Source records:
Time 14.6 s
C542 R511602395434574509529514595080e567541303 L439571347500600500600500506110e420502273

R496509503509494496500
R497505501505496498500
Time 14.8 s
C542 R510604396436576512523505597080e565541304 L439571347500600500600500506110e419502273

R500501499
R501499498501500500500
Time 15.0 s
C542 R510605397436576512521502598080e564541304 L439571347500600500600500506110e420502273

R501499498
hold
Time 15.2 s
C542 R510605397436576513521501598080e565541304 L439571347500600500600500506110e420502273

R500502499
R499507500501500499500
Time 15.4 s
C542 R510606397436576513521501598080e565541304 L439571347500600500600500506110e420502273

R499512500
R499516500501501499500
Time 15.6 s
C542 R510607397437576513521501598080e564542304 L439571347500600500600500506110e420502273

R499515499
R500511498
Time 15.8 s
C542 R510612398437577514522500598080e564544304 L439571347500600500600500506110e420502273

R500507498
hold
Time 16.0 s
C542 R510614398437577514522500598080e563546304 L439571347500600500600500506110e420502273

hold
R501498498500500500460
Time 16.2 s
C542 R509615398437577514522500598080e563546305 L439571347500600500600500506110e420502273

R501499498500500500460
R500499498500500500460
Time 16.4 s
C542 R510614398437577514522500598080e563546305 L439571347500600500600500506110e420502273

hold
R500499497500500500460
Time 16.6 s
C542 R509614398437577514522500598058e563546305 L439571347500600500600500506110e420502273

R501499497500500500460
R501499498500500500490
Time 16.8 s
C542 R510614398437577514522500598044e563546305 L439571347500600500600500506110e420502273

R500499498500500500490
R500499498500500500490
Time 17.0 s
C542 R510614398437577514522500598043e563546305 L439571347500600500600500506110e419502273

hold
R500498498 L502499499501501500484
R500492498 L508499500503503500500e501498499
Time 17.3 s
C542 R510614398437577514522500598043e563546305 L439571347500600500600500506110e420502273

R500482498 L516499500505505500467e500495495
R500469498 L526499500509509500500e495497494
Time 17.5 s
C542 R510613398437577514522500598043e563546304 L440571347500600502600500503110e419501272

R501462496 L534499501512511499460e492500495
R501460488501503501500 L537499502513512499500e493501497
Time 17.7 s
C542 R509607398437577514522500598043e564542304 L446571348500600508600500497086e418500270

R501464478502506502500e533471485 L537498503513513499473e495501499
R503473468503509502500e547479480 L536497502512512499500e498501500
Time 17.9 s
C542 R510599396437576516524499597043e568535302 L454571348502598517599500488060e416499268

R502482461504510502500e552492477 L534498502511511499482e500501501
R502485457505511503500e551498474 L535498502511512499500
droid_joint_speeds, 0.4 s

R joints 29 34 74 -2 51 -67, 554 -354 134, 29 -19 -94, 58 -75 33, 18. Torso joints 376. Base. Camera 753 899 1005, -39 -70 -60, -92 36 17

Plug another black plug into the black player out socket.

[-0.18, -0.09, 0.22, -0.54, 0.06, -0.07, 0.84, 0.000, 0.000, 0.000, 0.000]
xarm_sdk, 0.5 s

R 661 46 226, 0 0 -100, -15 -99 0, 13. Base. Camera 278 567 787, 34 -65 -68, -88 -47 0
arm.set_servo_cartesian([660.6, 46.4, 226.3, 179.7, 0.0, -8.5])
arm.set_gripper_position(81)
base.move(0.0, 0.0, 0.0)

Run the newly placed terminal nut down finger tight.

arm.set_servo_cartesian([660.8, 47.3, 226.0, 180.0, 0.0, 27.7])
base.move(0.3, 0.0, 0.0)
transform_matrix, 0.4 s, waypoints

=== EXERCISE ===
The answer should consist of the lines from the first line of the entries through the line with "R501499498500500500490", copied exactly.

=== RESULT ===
Time 14.6 s
C542 R511602395434574509529514595080e567541303 L439571347500600500600500506110e420502273

R496509503509494496500
R497505501505496498500
Time 14.8 s
C542 R510604396436576512523505597080e565541304 L439571347500600500600500506110e419502273

R500501499
R501499498501500500500
Time 15.0 s
C542 R510605397436576512521502598080e564541304 L439571347500600500600500506110e420502273

R501499498
hold
Time 15.2 s
C542 R510605397436576513521501598080e565541304 L439571347500600500600500506110e420502273

R500502499
R499507500501500499500
Time 15.4 s
C542 R510606397436576513521501598080e565541304 L439571347500600500600500506110e420502273

R499512500
R499516500501501499500
Time 15.6 s
C542 R510607397437576513521501598080e564542304 L439571347500600500600500506110e420502273

R499515499
R500511498
Time 15.8 s
C542 R510612398437577514522500598080e564544304 L439571347500600500600500506110e420502273

R500507498
hold
Time 16.0 s
C542 R510614398437577514522500598080e563546304 L439571347500600500600500506110e420502273

hold
R501498498500500500460
Time 16.2 s
C542 R509615398437577514522500598080e563546305 L439571347500600500600500506110e420502273

R501499498500500500460
R500499498500500500460
Time 16.4 s
C542 R510614398437577514522500598080e563546305 L439571347500600500600500506110e420502273

hold
R500499497500500500460
Time 16.6 s
C542 R509614398437577514522500598058e563546305 L439571347500600500600500506110e420502273

R501499497500500500460
R501499498500500500490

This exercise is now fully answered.